Sometimes even the worst of the media inadvertently stumbles upon the truth.
On April 30th, MSNBC reported that the socialist government of Venezuela was running over its citizens with armored vehicles amidst protests of the government’s ongoing tyranny.
MSNBC reporter Kerry Sanders, seeking to explain how the government could oppress the population to this extent, invoked the disparity of power between the government and the people. In doing so, he unwittingly managed to explain why America’s founding fathers saw fit to enshrine the right to keep and bear arms within the Bill of Rights.
Sanders noted: “You have to understand, in Venezuela gun ownership is not something that is open to everybody. So if the military have the guns, they have the power and as long as Nicolas Maduro controls the military, he controls the country.”

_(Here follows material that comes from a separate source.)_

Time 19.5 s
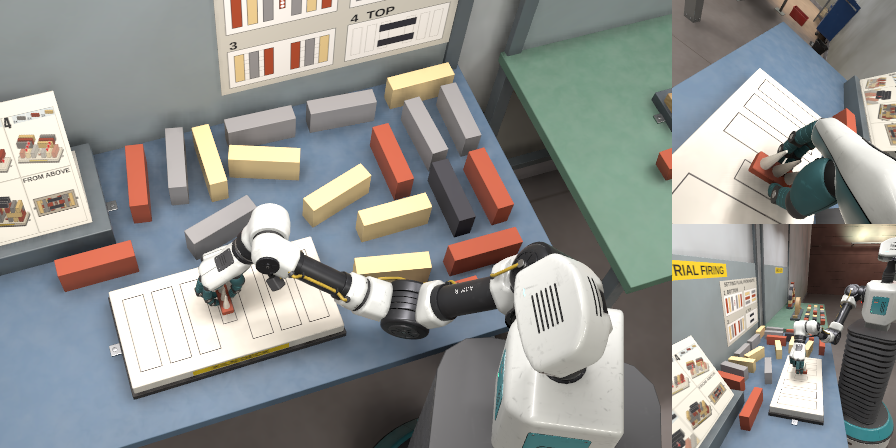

The result, particularly when coupled with socialism’s contempt for individualism and self-determination, is the unchecked abuse of authority at the cost of innocent lives.

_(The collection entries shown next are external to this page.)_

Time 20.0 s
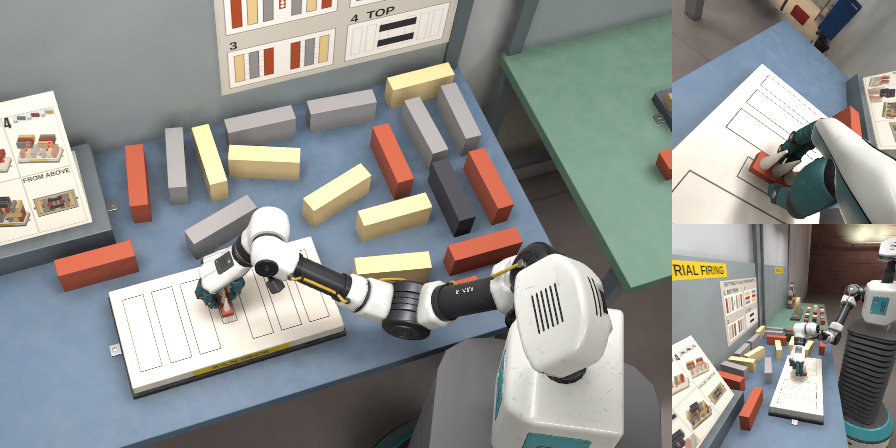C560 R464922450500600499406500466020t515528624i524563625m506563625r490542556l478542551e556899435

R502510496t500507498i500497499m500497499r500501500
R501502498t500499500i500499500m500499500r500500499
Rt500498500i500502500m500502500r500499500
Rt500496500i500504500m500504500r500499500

It was a connection so obvious that even MSNBC couldn’t miss it.
These admissions, however unwitting, were a refreshing contrast from the usual MSNBC rhetoric, which tends to favor the most far-reaching forms of gun control. Even gun control advocate Bernie Sanders – who favors a nationwide ban on America’s most popular rifles, as well as on the standard capacity magazines Americans rely on for self-defense –isn’t anti-gun enough to avoid MSNBC’s criticism on the issue.
But while the political elite hide behind the guise of “common-sense gun laws,” in reality they believe that they should be the only ones protected by guns. The rest of the population, in their view, is not to be trusted.

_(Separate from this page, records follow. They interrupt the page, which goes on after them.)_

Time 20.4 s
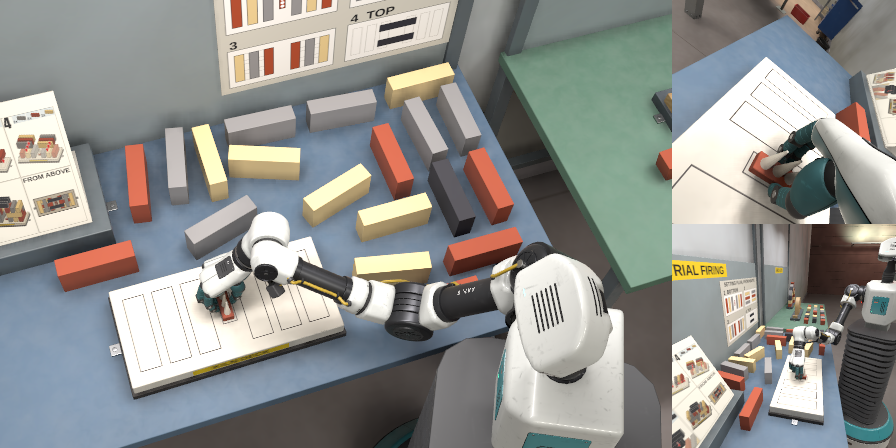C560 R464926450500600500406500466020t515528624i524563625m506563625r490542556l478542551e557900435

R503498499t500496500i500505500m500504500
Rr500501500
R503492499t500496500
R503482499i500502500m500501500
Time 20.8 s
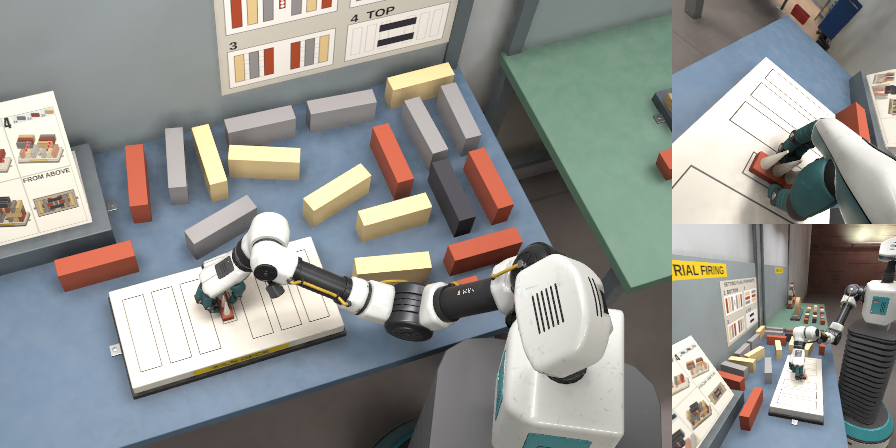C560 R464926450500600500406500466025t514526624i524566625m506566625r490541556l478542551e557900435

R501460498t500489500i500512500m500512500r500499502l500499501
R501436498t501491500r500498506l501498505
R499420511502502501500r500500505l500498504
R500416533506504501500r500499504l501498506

Now the world is being forced to confront the reality of how that has worked out in Venezuela.
After years of pushing anti-gun rhetoric, MSNBC accidentally made one of the most powerful cases for the Second Amendment, showing that without it law-abiding citizens will not have the means to protect themselves from criminals or from the most blatant forms of government oppression.
The men and women of the National Rifle Association have understood this since 1871.
And while it’s taken MSNBC a while to catch up to the rest of us, we hope it’s a lesson they won’t soon forget.
For the people of Venezuela, unfortunately, the lesson arrived too late.